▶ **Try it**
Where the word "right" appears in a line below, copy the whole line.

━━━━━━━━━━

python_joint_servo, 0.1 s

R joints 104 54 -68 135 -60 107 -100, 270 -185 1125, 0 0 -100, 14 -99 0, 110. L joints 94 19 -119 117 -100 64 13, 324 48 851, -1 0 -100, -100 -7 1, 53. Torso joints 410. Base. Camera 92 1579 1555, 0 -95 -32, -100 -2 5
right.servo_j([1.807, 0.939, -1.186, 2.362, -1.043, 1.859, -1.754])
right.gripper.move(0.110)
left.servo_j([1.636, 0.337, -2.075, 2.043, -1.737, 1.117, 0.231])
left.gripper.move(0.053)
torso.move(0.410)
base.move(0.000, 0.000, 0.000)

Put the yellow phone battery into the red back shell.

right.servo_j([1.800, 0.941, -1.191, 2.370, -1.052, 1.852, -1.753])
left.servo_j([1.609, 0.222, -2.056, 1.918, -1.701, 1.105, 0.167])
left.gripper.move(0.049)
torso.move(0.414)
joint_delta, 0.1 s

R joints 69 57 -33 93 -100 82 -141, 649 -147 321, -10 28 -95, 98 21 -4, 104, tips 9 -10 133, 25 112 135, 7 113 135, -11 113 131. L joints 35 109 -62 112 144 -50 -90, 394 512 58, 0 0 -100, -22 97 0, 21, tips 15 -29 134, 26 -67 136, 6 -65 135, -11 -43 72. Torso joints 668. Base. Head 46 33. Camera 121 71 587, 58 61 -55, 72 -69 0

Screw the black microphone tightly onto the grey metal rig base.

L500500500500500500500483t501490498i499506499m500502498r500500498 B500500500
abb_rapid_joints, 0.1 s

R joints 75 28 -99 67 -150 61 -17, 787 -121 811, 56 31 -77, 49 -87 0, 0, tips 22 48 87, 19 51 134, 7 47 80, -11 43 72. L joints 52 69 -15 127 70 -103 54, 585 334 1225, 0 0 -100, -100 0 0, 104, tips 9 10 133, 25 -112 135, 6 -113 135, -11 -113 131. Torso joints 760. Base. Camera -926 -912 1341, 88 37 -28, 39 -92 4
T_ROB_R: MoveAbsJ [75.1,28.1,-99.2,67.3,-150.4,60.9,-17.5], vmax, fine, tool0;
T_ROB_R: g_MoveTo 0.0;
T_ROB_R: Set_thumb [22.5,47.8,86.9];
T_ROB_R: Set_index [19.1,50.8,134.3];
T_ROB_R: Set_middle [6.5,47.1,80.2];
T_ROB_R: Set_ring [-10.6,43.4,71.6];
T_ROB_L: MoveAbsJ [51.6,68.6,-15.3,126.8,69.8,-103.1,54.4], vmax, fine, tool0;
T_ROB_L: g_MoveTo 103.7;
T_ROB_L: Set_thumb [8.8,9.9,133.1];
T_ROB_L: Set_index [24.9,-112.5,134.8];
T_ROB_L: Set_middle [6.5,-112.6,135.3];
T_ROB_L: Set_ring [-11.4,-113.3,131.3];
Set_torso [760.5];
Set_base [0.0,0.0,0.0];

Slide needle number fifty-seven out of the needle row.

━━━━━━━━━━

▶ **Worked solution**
right.servo_j([1.807, 0.939, -1.186, 2.362, -1.043, 1.859, -1.754])
right.gripper.move(0.110)
right.servo_j([1.800, 0.941, -1.191, 2.370, -1.052, 1.852, -1.753])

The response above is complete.